International Women's Day

Hofmann and Moreno on Intimate Economies

Susanne Hofmann and Adi Moreno, editors of Intimate Economies: Bodies, Sexualities, and Emotions on the Global Market, discuss intimate economies in the context of sexism, racism and xenophobia.

In the past months we have seen intensifying trends towards an acceptance of sexism, racism, and xenophobia in the United States and Europe. Movements and organizations that promote “family values,” pro-natalism, and hetero-normativity receive extensive media attention, official approval, and governmental financial resources. Within this social climate of hostility toward women’s rights, sexual difference, and diversity, it is more important than ever to talk back and support the struggles of intimate laborers, who utilize their sexuality, bodies, and emotions to generate income.

In the face of limited access to well-paid work opportunities, women all over the world resort to intimate labor as one option to get ahead in life and improve their livelihoods. Often, women combine their search for more and better-paid work opportunities with migration to rich countries where they can access higher wages. However, rigid border enforcement and immigration regimes have in recent years complicated women’s international mobility considerably, exposing many to dangerous journeys and reliance on migration facilitators. While public debates focus on the vulnerability of women who migrate, the responsibilities of the state and the role of capitalist practices are often obscured.

Despite trajectories of political mobilization, intimate workers have repeatedly been ignored by governments and received little societal support. This year, for instance, sex workers were included for the first time in the International Women’s Day demonstration in Argentina. They joined the women’s strike on the 8th of March in Buenos Aires to denounce and protest their continuous criminalization, stigmatization, and prosecution. The women refused to work on that day in order to demand labor rights from the state. They wanted to put an end to working in secrecy and request a legal framework that would allow them to access rights.

In light of current debates around the banning of reproductive commerce in many countries across the Global South, intimate laborers who provide reproductive services have had difficulties making their demands for the protection of their rights heard. The experiences and reasoning of women involved in reproductive commerce continue to be excluded from public debate, and therefore the meaning and values of trade in gestation, gametes, and reproductive means remain uncontested. The needs and rights of reproductive workers are currently not seriously being addressed; and, as a result, exploitation, harm, and perilous practices are common.

With many political measures currently directed toward stopping support for feminist organizations worldwide (organizations that provide women with access to effective and affordable birth control among other services), it is clear that women’s reproductive rights are currently being fiercely contested again. Just like the rights to contraception and safe abortions, reproductive services should be viewed from the vantage point of women who provide such services. Therefore, an agenda that resists stigmatizing intimate laborers, while paying attention to the harm and risk that are often involved in intimate markets, seems more relevant than ever.

Our edited collection Intimate Economies: Bodies, Emotions and Sexualities on the Global Market provides examples of gendered ways of using sexual, affective, and bodily capacities to achieve personal socio-economic advancement. In conjunction with persisting economic inequalities between the Global North and South, intimate economies have expanded throughout the globe, but especially in contact zones, in which actors from economically unequal backgrounds meet (such as international borders, tourism locations, or biomedical laboratories).

The contributions to this book exhibit the ambivalences of placing one’s intimate capacities on the market. Whilst the intimate economy has become a major economic niche for workers from the Global South, the bodies and affective qualities of intimate workers become resources for the self-actualization of affluent elites, be it through the enjoyment of sexual services or the provision of babies for purchase.

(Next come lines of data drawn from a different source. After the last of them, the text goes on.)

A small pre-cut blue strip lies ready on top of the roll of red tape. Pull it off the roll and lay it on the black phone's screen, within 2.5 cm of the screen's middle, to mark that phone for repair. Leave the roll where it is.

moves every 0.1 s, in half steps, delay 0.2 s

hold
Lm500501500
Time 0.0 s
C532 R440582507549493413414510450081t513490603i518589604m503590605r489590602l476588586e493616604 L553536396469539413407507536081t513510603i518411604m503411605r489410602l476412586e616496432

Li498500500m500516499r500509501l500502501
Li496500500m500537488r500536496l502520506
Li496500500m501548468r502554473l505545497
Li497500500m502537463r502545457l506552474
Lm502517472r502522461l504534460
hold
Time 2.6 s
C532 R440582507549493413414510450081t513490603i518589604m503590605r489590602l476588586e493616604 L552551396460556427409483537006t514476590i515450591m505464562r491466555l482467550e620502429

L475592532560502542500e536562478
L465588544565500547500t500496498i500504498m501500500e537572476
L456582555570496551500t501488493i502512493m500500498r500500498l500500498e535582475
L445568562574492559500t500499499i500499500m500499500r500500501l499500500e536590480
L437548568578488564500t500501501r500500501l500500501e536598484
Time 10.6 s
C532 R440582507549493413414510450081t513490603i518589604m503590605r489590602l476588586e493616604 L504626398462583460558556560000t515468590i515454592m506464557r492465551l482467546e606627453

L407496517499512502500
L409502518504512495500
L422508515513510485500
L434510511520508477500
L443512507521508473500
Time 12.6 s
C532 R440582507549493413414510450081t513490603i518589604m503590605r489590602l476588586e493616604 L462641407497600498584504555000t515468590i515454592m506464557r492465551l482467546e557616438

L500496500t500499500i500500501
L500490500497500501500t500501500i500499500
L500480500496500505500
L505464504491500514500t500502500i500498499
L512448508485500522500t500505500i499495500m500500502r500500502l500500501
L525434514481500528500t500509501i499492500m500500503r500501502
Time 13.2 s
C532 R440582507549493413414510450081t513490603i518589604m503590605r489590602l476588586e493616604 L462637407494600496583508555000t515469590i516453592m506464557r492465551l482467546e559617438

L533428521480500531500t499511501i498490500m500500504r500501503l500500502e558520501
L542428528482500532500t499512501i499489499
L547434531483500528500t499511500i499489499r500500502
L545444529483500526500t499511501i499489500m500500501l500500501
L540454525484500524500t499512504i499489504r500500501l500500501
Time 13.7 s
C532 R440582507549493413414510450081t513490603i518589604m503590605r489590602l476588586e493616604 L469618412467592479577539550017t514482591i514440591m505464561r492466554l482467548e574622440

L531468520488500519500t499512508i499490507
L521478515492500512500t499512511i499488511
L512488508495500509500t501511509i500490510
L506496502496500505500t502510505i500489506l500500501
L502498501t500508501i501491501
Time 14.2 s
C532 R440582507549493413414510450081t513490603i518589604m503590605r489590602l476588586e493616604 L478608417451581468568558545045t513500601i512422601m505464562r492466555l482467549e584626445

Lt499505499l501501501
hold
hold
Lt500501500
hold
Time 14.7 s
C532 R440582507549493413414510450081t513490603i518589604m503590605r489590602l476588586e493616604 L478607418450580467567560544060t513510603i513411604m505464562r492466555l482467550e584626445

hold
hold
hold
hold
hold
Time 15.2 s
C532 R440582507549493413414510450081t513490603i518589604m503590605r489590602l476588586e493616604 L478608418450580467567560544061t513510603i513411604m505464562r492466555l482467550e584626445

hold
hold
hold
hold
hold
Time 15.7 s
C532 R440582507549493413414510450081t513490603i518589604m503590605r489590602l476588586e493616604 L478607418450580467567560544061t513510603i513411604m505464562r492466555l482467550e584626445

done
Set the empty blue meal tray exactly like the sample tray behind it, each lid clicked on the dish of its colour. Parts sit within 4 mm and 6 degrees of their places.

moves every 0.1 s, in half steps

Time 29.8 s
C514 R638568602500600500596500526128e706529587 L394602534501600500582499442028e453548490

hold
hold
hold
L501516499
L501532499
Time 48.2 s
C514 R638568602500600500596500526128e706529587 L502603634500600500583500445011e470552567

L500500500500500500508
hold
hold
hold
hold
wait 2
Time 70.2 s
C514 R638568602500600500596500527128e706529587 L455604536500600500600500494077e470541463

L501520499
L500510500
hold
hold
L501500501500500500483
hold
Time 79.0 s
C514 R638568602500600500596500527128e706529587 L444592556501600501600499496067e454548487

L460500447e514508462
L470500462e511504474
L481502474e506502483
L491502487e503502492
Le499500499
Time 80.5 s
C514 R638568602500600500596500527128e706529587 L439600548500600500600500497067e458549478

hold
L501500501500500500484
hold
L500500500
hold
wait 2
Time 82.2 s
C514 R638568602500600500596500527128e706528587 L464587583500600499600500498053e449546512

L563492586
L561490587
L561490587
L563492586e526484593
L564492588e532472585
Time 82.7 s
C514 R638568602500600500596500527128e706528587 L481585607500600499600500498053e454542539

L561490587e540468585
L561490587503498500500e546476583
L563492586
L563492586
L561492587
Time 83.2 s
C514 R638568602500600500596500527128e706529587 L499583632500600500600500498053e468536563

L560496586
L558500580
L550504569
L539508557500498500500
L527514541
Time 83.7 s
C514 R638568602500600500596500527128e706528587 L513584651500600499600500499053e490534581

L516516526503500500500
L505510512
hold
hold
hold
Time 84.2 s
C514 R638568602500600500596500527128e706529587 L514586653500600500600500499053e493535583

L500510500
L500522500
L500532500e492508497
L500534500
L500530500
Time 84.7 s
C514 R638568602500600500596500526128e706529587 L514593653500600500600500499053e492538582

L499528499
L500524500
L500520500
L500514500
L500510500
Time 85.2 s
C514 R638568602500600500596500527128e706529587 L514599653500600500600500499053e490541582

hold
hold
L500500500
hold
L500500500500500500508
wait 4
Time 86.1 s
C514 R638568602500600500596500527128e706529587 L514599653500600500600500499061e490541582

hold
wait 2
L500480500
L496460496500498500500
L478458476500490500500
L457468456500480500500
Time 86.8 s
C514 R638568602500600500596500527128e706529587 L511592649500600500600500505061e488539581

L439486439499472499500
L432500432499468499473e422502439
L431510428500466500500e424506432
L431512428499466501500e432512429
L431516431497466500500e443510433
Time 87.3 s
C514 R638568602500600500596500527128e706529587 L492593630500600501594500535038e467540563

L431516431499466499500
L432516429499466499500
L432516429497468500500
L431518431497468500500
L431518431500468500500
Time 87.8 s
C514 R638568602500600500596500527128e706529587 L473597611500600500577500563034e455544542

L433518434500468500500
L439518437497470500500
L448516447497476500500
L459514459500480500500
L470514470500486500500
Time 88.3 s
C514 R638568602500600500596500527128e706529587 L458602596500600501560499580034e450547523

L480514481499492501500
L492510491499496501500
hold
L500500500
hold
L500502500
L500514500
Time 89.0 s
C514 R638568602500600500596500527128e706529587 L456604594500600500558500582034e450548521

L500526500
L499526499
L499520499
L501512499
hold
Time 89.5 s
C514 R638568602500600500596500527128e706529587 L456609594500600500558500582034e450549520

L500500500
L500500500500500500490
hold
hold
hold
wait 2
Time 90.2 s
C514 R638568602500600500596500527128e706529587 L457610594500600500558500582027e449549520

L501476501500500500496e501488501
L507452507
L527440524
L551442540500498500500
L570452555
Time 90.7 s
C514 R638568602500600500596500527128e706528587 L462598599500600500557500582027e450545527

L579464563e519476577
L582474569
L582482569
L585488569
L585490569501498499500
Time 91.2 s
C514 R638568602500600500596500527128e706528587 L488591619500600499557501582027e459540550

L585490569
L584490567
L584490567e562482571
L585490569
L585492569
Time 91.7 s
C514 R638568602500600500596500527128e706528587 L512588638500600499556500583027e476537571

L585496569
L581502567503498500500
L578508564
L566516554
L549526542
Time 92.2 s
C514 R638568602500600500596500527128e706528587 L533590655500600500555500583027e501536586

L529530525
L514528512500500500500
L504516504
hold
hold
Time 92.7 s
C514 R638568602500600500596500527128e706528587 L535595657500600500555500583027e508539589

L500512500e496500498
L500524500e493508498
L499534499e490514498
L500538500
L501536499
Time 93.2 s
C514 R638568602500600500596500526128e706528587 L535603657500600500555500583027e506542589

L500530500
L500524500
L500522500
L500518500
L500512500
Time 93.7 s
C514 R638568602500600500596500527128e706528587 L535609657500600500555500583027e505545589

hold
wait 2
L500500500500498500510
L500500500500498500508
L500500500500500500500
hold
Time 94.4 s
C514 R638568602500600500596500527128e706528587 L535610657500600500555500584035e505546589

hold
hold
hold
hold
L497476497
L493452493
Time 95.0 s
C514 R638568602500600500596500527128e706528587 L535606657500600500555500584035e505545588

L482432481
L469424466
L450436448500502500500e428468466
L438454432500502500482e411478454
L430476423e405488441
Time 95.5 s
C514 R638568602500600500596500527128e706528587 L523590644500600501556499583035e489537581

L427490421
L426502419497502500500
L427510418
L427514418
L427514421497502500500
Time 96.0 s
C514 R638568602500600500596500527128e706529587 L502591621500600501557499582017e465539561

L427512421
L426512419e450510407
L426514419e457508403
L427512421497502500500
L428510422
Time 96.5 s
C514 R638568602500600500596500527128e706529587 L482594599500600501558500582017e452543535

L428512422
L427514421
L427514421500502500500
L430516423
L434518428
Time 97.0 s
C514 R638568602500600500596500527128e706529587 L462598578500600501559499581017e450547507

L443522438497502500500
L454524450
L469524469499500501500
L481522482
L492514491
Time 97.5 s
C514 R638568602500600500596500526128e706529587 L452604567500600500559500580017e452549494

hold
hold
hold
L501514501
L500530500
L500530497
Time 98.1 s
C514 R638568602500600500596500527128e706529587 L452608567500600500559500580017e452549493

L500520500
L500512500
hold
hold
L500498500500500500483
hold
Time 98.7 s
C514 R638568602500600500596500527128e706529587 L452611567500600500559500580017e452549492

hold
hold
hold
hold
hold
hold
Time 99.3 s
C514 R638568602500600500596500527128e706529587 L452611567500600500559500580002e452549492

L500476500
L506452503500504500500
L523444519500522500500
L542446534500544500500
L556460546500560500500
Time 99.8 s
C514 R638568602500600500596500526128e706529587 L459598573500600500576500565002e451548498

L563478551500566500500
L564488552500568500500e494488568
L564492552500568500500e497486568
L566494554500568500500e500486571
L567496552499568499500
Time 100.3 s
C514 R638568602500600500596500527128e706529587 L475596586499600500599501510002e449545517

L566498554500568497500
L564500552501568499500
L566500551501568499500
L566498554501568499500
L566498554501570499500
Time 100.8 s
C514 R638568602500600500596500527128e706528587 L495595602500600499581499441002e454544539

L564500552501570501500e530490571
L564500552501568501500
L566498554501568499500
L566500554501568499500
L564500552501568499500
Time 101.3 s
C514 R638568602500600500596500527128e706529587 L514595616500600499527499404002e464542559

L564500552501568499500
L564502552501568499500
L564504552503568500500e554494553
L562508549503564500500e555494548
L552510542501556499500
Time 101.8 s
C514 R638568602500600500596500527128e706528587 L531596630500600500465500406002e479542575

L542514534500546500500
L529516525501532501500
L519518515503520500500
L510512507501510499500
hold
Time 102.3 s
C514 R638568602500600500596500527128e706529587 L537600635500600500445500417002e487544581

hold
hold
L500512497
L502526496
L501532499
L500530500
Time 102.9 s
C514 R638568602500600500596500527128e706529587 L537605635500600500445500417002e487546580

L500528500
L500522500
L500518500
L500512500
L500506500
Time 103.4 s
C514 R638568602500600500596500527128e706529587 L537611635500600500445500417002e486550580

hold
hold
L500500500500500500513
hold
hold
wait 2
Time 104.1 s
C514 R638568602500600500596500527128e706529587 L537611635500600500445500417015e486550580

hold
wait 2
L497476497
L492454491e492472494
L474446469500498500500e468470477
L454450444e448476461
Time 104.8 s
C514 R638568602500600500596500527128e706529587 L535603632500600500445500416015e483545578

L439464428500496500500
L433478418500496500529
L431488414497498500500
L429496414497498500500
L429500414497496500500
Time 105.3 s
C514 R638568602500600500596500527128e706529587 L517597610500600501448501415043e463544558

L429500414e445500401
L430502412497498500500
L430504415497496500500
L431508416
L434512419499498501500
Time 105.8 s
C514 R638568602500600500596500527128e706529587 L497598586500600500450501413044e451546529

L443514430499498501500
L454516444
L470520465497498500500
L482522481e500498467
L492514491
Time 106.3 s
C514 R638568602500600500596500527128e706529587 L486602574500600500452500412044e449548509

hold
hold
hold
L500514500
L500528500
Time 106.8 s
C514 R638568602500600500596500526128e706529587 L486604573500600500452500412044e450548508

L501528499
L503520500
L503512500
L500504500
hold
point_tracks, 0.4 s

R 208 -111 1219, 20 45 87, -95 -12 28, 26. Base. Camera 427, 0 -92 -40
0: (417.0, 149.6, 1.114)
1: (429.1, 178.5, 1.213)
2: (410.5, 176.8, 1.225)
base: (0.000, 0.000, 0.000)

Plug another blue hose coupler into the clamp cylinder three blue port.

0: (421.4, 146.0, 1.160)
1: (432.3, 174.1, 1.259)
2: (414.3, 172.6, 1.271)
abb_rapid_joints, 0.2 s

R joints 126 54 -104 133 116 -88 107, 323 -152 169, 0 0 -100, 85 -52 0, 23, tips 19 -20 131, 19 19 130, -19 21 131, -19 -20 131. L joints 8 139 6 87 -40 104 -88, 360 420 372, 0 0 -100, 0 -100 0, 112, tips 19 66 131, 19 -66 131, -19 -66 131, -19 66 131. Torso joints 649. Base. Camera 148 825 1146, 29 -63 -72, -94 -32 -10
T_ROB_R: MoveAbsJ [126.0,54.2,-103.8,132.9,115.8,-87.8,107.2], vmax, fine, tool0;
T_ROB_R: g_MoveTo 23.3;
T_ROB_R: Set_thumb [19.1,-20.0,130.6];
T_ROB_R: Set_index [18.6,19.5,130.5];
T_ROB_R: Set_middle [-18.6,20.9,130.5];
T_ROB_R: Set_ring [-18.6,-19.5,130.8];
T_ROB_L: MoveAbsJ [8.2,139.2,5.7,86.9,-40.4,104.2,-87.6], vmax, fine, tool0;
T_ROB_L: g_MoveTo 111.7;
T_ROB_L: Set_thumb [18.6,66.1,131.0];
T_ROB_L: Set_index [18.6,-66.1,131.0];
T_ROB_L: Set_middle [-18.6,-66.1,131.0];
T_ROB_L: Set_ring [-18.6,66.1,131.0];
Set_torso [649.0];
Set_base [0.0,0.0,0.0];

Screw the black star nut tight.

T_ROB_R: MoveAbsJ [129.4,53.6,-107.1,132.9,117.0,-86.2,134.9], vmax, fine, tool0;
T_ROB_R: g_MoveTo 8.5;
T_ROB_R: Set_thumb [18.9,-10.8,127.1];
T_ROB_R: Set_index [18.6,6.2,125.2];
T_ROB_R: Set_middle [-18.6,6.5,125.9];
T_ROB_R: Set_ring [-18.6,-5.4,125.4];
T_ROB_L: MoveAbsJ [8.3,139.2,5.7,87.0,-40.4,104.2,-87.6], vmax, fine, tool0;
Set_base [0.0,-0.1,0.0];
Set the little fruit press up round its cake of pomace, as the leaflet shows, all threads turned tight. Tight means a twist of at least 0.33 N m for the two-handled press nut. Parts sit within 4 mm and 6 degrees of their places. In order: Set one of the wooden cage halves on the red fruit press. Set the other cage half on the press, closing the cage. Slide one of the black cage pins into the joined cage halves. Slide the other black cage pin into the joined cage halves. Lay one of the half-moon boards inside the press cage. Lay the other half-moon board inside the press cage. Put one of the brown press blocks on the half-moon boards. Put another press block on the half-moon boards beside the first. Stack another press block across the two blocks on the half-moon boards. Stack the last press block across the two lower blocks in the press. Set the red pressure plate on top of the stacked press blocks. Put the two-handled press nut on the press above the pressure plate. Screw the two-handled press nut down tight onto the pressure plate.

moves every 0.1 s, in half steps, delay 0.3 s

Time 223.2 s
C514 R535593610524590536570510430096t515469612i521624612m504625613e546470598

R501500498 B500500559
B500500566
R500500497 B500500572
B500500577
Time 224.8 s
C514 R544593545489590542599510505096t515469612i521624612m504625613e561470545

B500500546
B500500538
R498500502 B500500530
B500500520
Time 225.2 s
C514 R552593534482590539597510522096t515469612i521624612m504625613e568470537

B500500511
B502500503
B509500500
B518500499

Our collection is not about deciding or arguing over whether or not to commercialize intimate aspects of oneself is right or wrong. Rather, our book seeks to foreground the perspectives of people who take part in markets for intimate and embodied trade. From their accounts we can learn in what ways technologies, legal regulations, and social contexts matter to the lived experiences of people involved in intimate work. We can also learn about what we can do to help improve their labor conditions. Instead of focusing on combatting intimate economies, it matters that we respect intimate laborers, value their work, contribute to end societal stigma against them, and be reliable long-term allies in their fight to secure rights to safety at work, bodily integrity, and secure migration routes.


Susanne Hofmann is currently guest professor at the Institute for Migration Research and Intercultural Studies (IMIS) at the University of Osnabrück. Her research explores training schemes on human trafficking prevention in Brazil and Mexico.

Adi Moreno is a research fellow at the Haifa Feminist Institute. Her research interests involve family practices, assisted reproduction markets and non-normative forms of parenting in the Israeli LGBT community.